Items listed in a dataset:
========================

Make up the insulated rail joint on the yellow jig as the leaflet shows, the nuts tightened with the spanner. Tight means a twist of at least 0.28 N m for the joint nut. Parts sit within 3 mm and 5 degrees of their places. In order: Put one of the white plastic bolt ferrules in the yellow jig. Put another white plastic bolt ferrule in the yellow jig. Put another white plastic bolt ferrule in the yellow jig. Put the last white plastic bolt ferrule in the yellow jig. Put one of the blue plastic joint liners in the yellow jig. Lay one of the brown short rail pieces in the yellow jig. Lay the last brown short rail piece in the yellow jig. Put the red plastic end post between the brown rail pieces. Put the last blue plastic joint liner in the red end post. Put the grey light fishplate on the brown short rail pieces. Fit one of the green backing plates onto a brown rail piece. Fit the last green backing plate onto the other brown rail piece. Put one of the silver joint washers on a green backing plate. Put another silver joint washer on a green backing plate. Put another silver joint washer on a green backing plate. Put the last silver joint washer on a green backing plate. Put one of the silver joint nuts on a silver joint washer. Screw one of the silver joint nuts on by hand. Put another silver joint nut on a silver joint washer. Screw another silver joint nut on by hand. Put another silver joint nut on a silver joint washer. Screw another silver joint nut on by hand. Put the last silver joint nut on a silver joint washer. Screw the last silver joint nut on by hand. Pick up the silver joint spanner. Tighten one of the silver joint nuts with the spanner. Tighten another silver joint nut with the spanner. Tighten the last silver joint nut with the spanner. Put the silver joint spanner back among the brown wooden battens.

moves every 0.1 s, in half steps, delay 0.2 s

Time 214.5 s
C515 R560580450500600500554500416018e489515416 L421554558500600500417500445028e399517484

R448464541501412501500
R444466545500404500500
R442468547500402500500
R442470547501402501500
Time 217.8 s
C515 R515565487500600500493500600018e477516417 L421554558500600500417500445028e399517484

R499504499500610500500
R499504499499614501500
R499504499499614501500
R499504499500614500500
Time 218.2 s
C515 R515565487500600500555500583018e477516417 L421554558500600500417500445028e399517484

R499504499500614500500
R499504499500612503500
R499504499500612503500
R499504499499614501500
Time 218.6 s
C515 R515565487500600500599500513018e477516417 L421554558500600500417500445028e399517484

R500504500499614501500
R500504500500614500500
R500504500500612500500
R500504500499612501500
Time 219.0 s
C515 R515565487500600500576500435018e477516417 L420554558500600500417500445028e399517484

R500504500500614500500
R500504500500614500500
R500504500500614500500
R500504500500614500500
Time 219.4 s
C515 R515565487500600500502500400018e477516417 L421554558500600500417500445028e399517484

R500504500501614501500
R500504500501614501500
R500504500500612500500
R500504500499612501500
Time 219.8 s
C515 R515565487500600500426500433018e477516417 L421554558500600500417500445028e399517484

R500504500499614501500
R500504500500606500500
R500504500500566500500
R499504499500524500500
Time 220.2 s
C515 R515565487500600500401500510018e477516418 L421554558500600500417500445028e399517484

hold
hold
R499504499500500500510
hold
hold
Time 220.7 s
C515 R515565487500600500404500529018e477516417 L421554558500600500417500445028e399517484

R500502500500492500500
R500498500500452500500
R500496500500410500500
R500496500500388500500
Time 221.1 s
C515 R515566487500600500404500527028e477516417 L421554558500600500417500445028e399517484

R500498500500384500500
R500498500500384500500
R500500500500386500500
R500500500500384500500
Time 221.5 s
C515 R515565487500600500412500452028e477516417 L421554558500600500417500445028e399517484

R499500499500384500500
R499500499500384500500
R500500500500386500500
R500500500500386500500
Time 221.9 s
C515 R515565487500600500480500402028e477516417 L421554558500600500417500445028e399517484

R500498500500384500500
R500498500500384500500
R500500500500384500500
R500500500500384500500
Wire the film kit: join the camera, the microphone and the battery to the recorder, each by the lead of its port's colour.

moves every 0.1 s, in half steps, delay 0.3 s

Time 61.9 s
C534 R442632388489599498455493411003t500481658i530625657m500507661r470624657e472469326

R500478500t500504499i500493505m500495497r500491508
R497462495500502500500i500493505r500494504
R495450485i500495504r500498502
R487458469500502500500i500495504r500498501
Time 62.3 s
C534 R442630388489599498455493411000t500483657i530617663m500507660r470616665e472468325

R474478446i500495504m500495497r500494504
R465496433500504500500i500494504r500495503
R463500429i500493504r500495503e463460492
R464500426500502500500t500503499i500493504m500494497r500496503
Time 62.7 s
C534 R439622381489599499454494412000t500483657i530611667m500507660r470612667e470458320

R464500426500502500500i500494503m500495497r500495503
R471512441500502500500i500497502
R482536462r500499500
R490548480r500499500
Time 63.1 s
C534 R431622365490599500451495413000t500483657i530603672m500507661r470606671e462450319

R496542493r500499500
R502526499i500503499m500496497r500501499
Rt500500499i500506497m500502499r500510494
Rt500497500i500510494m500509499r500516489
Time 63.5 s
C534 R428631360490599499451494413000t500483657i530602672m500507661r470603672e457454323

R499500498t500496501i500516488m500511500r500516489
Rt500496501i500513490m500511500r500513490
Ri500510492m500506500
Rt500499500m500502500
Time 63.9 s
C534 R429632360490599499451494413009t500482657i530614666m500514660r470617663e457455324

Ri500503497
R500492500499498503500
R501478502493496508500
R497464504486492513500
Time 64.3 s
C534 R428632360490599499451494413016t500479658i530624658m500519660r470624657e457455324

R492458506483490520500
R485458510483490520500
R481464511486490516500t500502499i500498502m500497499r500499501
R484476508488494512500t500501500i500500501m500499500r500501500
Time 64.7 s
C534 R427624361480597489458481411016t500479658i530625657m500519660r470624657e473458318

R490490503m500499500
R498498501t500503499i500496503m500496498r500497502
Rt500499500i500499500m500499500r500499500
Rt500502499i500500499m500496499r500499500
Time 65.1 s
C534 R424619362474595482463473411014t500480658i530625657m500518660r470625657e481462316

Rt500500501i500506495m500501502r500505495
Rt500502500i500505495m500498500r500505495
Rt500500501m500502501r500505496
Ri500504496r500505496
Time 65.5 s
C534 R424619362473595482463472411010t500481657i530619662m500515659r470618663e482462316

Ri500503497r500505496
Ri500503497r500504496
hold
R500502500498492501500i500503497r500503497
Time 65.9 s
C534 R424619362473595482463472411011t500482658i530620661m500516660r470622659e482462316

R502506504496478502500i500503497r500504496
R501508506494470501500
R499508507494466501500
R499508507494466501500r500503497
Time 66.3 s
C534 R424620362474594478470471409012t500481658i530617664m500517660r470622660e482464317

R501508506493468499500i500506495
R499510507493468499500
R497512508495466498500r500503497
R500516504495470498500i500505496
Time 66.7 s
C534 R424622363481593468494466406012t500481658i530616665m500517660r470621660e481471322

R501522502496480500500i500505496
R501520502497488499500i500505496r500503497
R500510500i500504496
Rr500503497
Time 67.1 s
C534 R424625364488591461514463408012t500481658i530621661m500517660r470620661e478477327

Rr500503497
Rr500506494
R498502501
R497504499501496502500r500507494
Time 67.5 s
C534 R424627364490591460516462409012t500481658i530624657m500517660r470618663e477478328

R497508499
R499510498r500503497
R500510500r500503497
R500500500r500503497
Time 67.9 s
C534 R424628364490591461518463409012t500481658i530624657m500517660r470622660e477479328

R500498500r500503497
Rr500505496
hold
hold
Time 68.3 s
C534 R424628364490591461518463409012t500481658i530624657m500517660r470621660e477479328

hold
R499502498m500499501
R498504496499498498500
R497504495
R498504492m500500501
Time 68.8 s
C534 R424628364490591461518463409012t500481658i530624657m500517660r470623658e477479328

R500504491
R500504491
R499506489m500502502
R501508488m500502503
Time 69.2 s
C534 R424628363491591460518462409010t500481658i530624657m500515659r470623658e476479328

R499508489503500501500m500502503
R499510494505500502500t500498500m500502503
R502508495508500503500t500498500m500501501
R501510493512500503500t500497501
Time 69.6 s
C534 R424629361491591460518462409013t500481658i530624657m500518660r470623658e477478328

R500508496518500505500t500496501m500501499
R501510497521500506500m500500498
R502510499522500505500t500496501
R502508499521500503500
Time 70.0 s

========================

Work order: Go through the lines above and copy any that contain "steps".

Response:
moves every 0.1 s, in half steps, delay 0.2 s
moves every 0.1 s, in half steps, delay 0.3 s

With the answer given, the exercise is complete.